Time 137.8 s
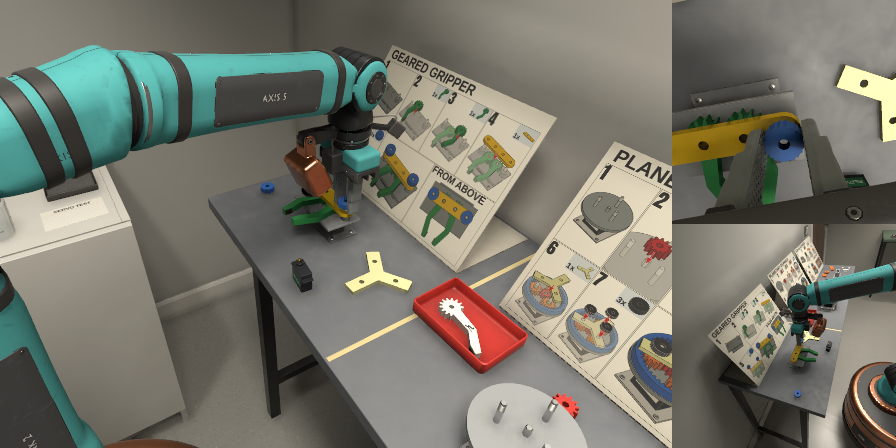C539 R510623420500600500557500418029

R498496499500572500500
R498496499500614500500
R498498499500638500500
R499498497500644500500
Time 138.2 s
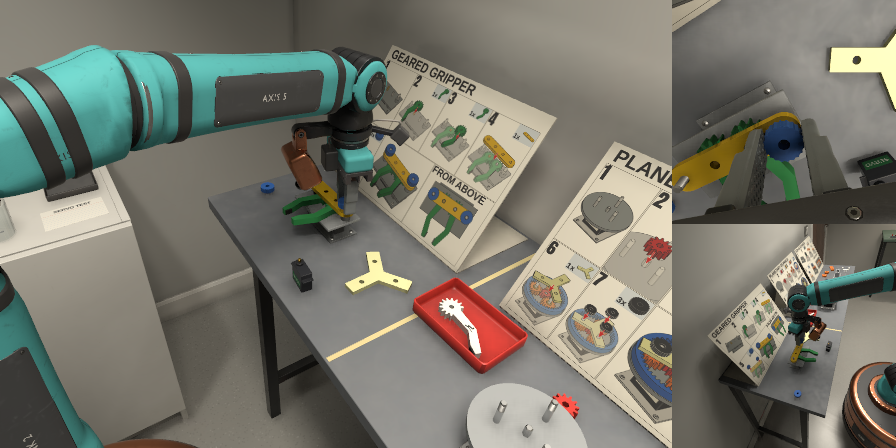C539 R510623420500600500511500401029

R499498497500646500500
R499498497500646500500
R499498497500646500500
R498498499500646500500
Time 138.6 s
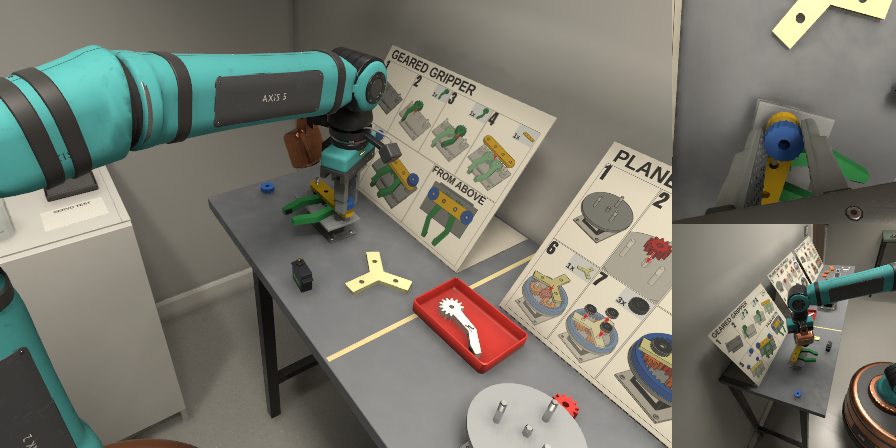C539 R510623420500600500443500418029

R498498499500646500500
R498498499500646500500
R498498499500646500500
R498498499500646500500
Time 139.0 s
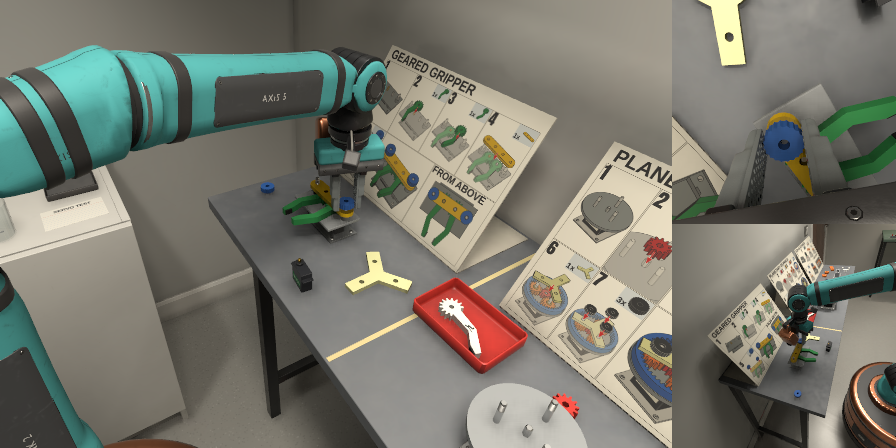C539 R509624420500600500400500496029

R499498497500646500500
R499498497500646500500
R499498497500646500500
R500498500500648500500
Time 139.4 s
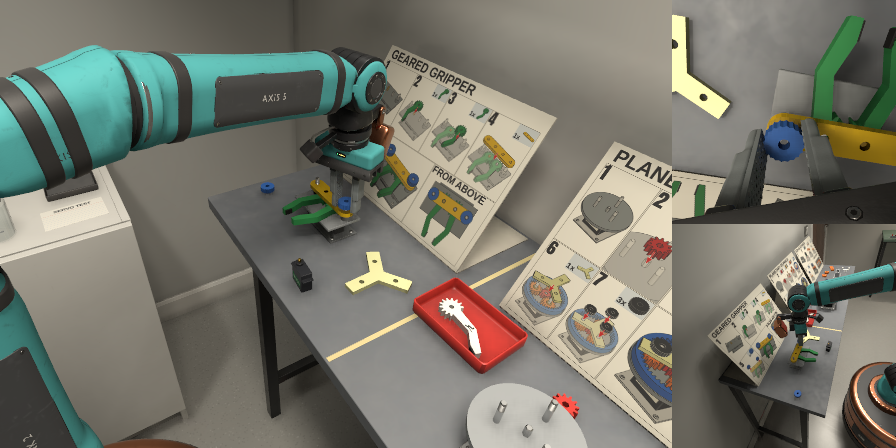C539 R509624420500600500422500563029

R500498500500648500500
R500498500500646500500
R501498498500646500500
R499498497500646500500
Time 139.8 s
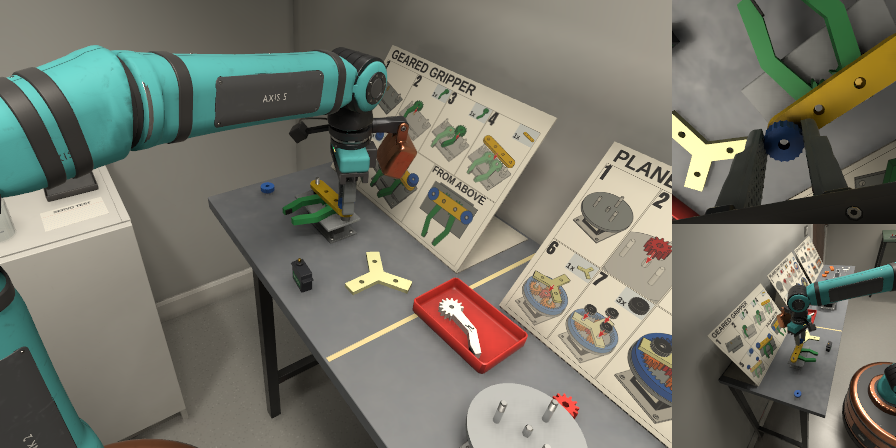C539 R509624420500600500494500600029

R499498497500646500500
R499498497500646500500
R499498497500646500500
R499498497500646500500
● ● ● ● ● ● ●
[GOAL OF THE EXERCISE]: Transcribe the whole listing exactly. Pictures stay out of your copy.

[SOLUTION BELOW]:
Time 137.8 s
C539 R510623420500600500557500418029

R498496499500572500500
R498496499500614500500
R498498499500638500500
R499498497500644500500
Time 138.2 s
C539 R510623420500600500511500401029

R499498497500646500500
R499498497500646500500
R499498497500646500500
R498498499500646500500
Time 138.6 s
C539 R510623420500600500443500418029

R498498499500646500500
R498498499500646500500
R498498499500646500500
R498498499500646500500
Time 139.0 s
C539 R509624420500600500400500496029

R499498497500646500500
R499498497500646500500
R499498497500646500500
R500498500500648500500
Time 139.4 s
C539 R509624420500600500422500563029

R500498500500648500500
R500498500500646500500
R501498498500646500500
R499498497500646500500
Time 139.8 s
C539 R509624420500600500494500600029

R499498497500646500500
R499498497500646500500
R499498497500646500500
R499498497500646500500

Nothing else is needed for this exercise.